И вы играете. Не знаю, как назвать вашу музыку; может быть, она была больной, может быть гениальной. Что-то необыкновенное вы сделали тогда со всеми нами. Я увел вас потом в вашу комнату, боясь за ваше сердце; вы были бледны и зачем то все извинялись. Я ушел обратно в сад и в ту ночь не спал. Я вам сознаюсь, профессор, — я не один гулял, пока луна стала бледнеть и с озера потянуло сыростью. Я выполнял наши советы и наши уроки — и чувствовал себя счастливым юношей и не слишком робким. Виноваты в этом были вы.

Таких ночей было несколько — я засиделся в озерцом местечке и на время забыл свои ревизии. И не каюсь.

По обязанности руководителя разумного отдыха, профессор устраивал с экскурсантами прогулки в горы и вел с ними геологические беседы. Домой возвращались усталыми, голодными, опаленными солнцем и насквозь проветренными горной свежестью. И все-таки хватало сил после ужина снова бродить по берегу озера, прятаться в темной зелени, пеньем нарушать покой мирных мальчезинских жителей. Дверной ключ в отеле всегда торчал снаружи, и дверь хлопала до самого утра. Вставали поздно и до купанья сердито щурились. Писали и посылали в Россию кучи открыток с видом скалы, над которой белым гвоздиком торчала маленькая колокольня.

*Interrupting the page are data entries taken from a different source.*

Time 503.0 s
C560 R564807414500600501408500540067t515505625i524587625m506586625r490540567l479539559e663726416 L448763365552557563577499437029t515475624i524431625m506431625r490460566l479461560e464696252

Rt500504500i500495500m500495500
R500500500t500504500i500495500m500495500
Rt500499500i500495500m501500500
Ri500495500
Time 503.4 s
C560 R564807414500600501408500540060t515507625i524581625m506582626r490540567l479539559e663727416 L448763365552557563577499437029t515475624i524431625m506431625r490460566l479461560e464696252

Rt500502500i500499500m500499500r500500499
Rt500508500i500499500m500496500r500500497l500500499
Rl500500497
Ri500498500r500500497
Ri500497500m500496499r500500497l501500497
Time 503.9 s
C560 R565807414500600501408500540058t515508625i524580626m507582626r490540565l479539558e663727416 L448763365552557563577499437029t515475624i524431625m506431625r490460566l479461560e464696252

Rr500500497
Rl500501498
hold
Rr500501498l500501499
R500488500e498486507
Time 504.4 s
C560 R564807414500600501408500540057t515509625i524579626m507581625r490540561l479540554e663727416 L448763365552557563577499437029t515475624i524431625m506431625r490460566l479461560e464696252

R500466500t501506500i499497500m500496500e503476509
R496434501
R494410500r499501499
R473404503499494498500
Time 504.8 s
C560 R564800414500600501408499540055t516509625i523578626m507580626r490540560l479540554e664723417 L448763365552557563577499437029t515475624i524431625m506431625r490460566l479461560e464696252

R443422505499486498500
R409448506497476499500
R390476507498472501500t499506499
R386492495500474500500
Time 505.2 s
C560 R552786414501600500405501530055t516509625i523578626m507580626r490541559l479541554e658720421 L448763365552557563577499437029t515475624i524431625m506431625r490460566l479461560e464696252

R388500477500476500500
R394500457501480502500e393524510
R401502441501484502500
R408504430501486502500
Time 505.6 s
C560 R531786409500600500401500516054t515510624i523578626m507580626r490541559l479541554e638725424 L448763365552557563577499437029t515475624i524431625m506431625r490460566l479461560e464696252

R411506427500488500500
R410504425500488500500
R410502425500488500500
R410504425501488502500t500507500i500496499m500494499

Однажды профессор повез молодежь на остров, на хороших лодках, с запасом провизии, с удочками, ради прогулки и, конечно, «научных занятий». Отплыли при легком ветре, на склоне дня, чтобы там закусить, погулять и вернуться при луне. Гребцов не взяли — сами гребцы не плохие.

Были уже далеко и от местечка и от берегов. Ближе к острову озеро было широким и открытым, как маленькое море. Ехали с песнями и шалостями, — профессорская лодка впереди.

Но озеро Гарда капризно. Из-за высокой скалы незаметно подкралась тучка, вода потемнела, подул порывистый ветер, потом налетел настоящий шквал, волны забурлили, и озеро разыгралась, как заправское море. Вместо пенья — крики ужаса, а остров еще далеко, к берегу еще дальше.

На передней лодке профессор, бледный и дрожащий, но командир, ответственный за жизнь молодежи, зовет глазами берег острова, считает взмахи весел, молится про себя всеми молитвами, которые знает и которые спасали его в других жизненных бурях.

Так шли минуты, и так шли часы, пока лодки относило ветром и крутило среди волн. Было темно, когда из последних сил добрались до острова и ткнулись носами лодок в песчаный берег. Все были целы — десятки молодых жизней. Усталые, промокшие, молчаливо выходили из лодок и скорее отбегали от страшной воды. В этот момент взошла луна.

И вот перед толпой испуганной и присмиревшей молодежи встал профессор, обнажил голову, осветив луной огромный свой лоб, и сказал строго и убедительно:

— Все на колени!

Опустился первым впереди — и за ним опустились все. И он стал за всех громко молиться.

Молился словами благодарности за спасенье, — Богу ли, року ли, словами своими, такой же музыкальной импровизацией слов, какая лилась из-под пальцев его у рояля. Молился долго, поднимая руки к небу и к взошедшей луне, улетев мыслью в звездные миры, с глазами полными счастливых слез и с сердцем, полным детской веры. А за ним — все эти молодые скептики, студенты, шаловливые девушки. Были минуты странного экстаза, сознания совершившегося чуда, которое вымолил у неба и озерных чудовищ вот этот странный человек, профессор геологии, для них уже старик, но влюбленный в жизнь и знающий что то такое, чего они еще не знали, но силу чего чувствовали на себе.

Потом они окружили его молчаливой толпой и смотрели на него, как на святого, проведшего их по волнам невредимыми, сохранившими такое дорогое сокровище, как жизнь, еще почти не начатая.